Jourdi Hussam, Lu Xiaoying, Yanagihara Ted, Lauterborn Julie C, Bi Xiaoning, Gall Christine M, Baudry Michel
Neuroscience Program and Department of Biology, University of Southern California, Los Angeles, CA 90089-2520, USA.
J Pharmacol Exp Ther. 2005 Jul;314(1):16-26. doi: 10.1124/jpet.105.083873. Epub 2005 Mar 22.

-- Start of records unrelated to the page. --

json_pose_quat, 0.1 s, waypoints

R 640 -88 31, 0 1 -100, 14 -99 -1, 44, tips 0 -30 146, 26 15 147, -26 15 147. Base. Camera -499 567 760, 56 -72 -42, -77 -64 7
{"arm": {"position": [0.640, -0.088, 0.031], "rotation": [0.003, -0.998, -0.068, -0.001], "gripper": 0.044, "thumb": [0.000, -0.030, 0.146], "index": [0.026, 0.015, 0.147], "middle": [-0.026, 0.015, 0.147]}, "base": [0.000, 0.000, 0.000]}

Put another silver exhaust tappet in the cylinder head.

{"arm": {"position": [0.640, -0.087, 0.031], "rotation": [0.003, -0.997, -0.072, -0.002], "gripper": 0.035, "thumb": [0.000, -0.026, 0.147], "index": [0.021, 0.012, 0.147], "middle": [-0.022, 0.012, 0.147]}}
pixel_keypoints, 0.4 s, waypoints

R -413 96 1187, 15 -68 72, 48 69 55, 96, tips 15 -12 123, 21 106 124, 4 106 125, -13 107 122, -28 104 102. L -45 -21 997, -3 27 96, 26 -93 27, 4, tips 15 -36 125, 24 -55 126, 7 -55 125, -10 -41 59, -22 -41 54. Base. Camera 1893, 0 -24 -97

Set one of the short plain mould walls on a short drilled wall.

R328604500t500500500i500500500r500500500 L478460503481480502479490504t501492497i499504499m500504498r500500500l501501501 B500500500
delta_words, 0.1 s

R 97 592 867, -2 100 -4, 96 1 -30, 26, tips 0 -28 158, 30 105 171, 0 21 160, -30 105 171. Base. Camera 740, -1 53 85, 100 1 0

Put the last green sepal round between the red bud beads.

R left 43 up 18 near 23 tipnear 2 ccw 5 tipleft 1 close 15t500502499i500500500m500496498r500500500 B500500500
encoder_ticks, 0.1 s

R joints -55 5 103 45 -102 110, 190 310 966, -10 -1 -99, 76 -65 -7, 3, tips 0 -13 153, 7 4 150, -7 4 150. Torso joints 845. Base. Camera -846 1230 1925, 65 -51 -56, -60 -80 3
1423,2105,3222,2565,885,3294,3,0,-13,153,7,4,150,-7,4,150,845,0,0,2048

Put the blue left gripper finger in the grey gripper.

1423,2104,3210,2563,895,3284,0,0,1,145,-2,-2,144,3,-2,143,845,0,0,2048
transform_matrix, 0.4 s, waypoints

Prolonged exposure of cultured hippocampal slices to CX614 [2H,3H,6aH-pyrrolidino[2'',1''-3',2']1,3-oxazino[6',5'-5,4]-benzo[e]1,4-dioxan 10-one], a positive alpha-amino-3-hydroxy-5-methyl-4-isoxazolepropionic acid (AMPA) receptor (AMPAr) modulator, decreases receptor response to synaptic stimulation, an effect that could reflect reduced receptor expression. The present study investigates this down-regulation and its underlying mechanisms using cultured rat hippocampal slices. Chronic treatment with CX614 gradually reduced levels of glutamate receptor (GluR)1 and GluR2/3 AMPAr subunits and of their anchoring proteins synapse-associated protein 97 (SAP97) and glutamate receptor interacting protein 1 (GRIP1) through 48 h. Decline in SAP97 and GRIP1 levels was associated with increased abundance of lower molecular weight bands, suggesting degradation of these proteins. CX614 effects were partially reversible after drug removal. GluR1 and GluR2/3 down-regulation and their slow recovery were associated with similar changes in SAP97 and GRIP1 levels. Treatment with CX614 for 48 h significantly reduced AMPAr mRNA levels in hippocampus, whereas 8-h exposure did not. Blockade of ionotropic glutamate receptors prevented CX614-induced decrease in AMPAr subunits and mRNA, with regional selectivity, although an AMPAr blocker was more efficacious than an N-methyl-D-aspartate receptor blocker. Blockade of calpain activity reduced CX614-induced degradation of SAP97 and GRIP1 and prevented decreases in AMPAr subunit but not mRNA levels. Treatment with CX614 alone or in combination with glutamate receptor blockers or calpain inhibitor III did not modify lactate dehydrogenase release into culture medium, implying the absence of cell toxicity. We conclude that CX614-induced AMPAr protein loss is primarily mediated by AMPAr activation and involves calpain-dependent proteolysis of SAP97 and GRIP1. CX614-induced suppression of AMPAr gene expression is, however, calpain-independent, and all these effects are not associated with cell damage.
将培养的海马切片长时间暴露于CX614(2H,3H,6aH-吡咯烷并[2'',1''-3',2']1,3-恶嗪并[6',5'-5,4]-苯并[e]1,4-二恶烷-10-酮),一种阳性α-氨基-3-羟基-5-甲基-4-异恶唑丙酸(AMPA)受体(AMPAr)调节剂,会降低受体对突触刺激的反应,这种效应可能反映了受体表达的降低。本研究使用培养的大鼠海马切片来研究这种下调及其潜在机制。用CX614进行慢性处理在48小时内逐渐降低了谷氨酸受体(GluR)1和GluR2/3 AMPAr亚基及其锚定蛋白突触相关蛋白97(SAP97)和谷氨酸受体相互作用蛋白1(GRIP1)的水平。SAP97和GRIP1水平的下降与较低分子量条带丰度的增加相关,表明这些蛋白质发生了降解。药物去除后,CX614的作用部分可逆。GluR1和GluR2/3的下调及其缓慢恢复与SAP97和GRIP1水平的类似变化相关。用CX614处理48小时可显著降低海马中AMPAr mRNA水平,而暴露8小时则不会。离子型谷氨酸受体的阻断以区域选择性的方式阻止了CX614诱导的AMPAr亚基和mRNA的减少,尽管一种AMPAr阻断剂比N-甲基-D-天冬氨酸受体阻断剂更有效。钙蛋白酶活性的阻断减少了CX614诱导的SAP97和GRIP1的降解,并阻止了AMPAr亚基水平的降低,但未阻止mRNA水平的降低。单独使用CX614或与谷氨酸受体阻断剂或钙蛋白酶抑制剂III联合处理均未改变乳酸脱氢酶释放到培养基中的情况,这意味着不存在细胞毒性。我们得出结论,CX614诱导的AMPAr蛋白损失主要由AMPAr激活介导,并且涉及SAP97和GRIP1的钙蛋白酶依赖性蛋白水解。然而,CX614诱导的AMPAr基因表达的抑制不依赖于钙蛋白酶,并且所有这些效应均与细胞损伤无关。